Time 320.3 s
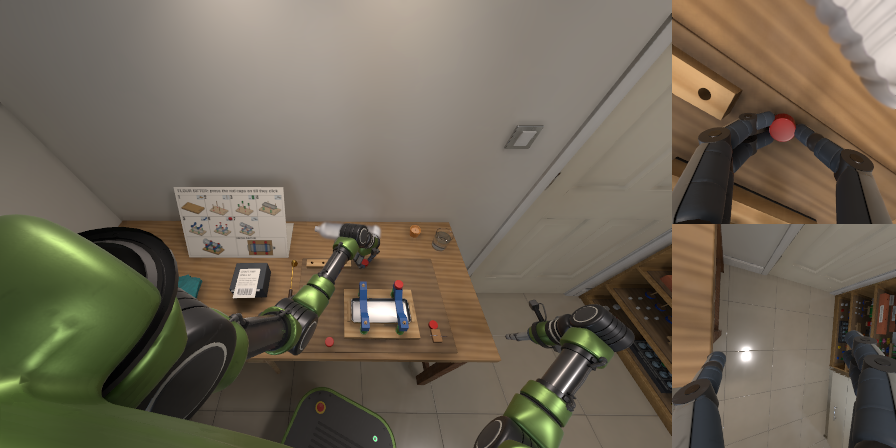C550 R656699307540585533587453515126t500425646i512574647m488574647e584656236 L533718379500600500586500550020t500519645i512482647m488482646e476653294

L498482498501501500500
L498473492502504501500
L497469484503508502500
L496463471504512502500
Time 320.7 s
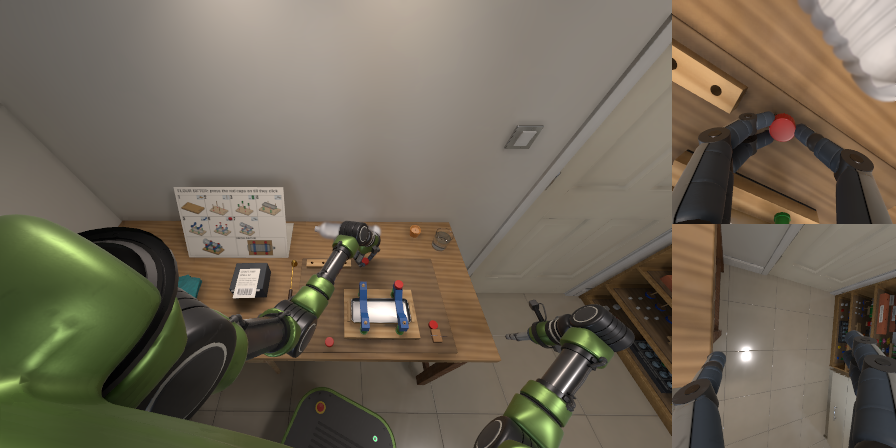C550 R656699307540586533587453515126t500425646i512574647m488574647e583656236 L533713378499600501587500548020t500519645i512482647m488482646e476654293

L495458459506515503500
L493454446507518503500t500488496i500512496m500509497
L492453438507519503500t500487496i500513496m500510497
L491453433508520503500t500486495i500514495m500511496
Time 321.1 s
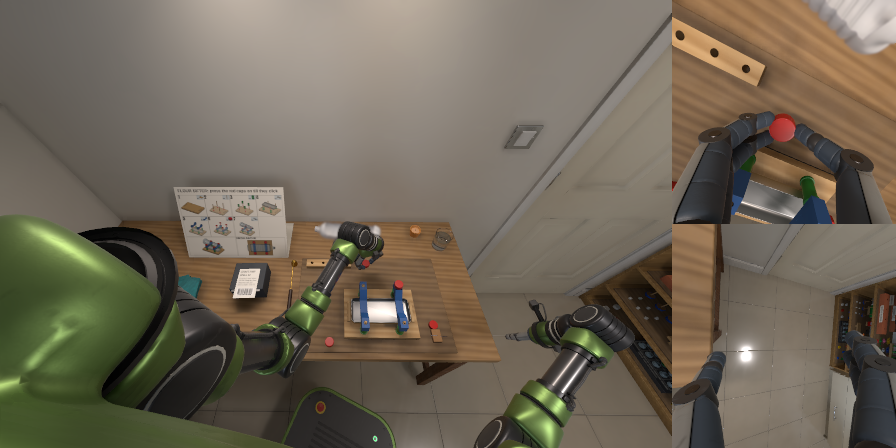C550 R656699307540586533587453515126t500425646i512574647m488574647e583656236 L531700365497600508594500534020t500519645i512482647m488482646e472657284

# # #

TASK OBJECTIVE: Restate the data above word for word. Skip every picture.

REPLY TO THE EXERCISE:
Time 320.3 s
C550 R656699307540585533587453515126t500425646i512574647m488574647e584656236 L533718379500600500586500550020t500519645i512482647m488482646e476653294

L498482498501501500500
L498473492502504501500
L497469484503508502500
L496463471504512502500
Time 320.7 s
C550 R656699307540586533587453515126t500425646i512574647m488574647e583656236 L533713378499600501587500548020t500519645i512482647m488482646e476654293

L495458459506515503500
L493454446507518503500t500488496i500512496m500509497
L492453438507519503500t500487496i500513496m500510497
L491453433508520503500t500486495i500514495m500511496
Time 321.1 s
C550 R656699307540586533587453515126t500425646i512574647m488574647e583656236 L531700365497600508594500534020t500519645i512482647m488482646e472657284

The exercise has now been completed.